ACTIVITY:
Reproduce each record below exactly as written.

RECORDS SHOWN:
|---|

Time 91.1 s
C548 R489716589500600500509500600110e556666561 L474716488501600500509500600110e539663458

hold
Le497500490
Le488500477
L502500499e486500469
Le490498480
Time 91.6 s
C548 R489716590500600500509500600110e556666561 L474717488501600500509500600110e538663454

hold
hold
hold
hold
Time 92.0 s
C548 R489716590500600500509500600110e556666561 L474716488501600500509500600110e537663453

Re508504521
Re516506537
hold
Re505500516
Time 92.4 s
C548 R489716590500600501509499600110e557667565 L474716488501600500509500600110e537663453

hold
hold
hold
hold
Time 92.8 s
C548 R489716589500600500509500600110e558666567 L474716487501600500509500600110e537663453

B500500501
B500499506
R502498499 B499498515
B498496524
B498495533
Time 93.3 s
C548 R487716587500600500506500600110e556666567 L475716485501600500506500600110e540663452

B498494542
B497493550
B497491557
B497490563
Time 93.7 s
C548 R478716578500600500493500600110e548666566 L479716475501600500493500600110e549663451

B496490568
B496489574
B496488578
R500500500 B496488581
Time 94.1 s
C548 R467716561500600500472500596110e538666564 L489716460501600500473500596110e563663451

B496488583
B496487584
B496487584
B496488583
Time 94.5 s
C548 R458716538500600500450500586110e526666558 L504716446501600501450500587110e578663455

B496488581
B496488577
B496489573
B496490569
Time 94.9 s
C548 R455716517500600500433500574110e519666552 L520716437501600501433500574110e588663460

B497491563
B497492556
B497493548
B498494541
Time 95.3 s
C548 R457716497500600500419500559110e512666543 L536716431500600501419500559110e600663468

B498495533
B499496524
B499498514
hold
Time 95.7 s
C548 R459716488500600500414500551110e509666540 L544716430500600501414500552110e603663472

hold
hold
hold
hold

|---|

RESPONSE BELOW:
Time 91.1 s
C548 R489716589500600500509500600110e556666561 L474716488501600500509500600110e539663458

hold
Le497500490
Le488500477
L502500499e486500469
Le490498480
Time 91.6 s
C548 R489716590500600500509500600110e556666561 L474717488501600500509500600110e538663454

hold
hold
hold
hold
Time 92.0 s
C548 R489716590500600500509500600110e556666561 L474716488501600500509500600110e537663453

Re508504521
Re516506537
hold
Re505500516
Time 92.4 s
C548 R489716590500600501509499600110e557667565 L474716488501600500509500600110e537663453

hold
hold
hold
hold
Time 92.8 s
C548 R489716589500600500509500600110e558666567 L474716487501600500509500600110e537663453

B500500501
B500499506
R502498499 B499498515
B498496524
B498495533
Time 93.3 s
C548 R487716587500600500506500600110e556666567 L475716485501600500506500600110e540663452

B498494542
B497493550
B497491557
B497490563
Time 93.7 s
C548 R478716578500600500493500600110e548666566 L479716475501600500493500600110e549663451

B496490568
B496489574
B496488578
R500500500 B496488581
Time 94.1 s
C548 R467716561500600500472500596110e538666564 L489716460501600500473500596110e563663451

B496488583
B496487584
B496487584
B496488583
Time 94.5 s
C548 R458716538500600500450500586110e526666558 L504716446501600501450500587110e578663455

B496488581
B496488577
B496489573
B496490569
Time 94.9 s
C548 R455716517500600500433500574110e519666552 L520716437501600501433500574110e588663460

B497491563
B497492556
B497493548
B498494541
Time 95.3 s
C548 R457716497500600500419500559110e512666543 L536716431500600501419500559110e600663468

B498495533
B499496524
B499498514
hold
Time 95.7 s
C548 R459716488500600500414500551110e509666540 L544716430500600501414500552110e603663472

hold
hold
hold
hold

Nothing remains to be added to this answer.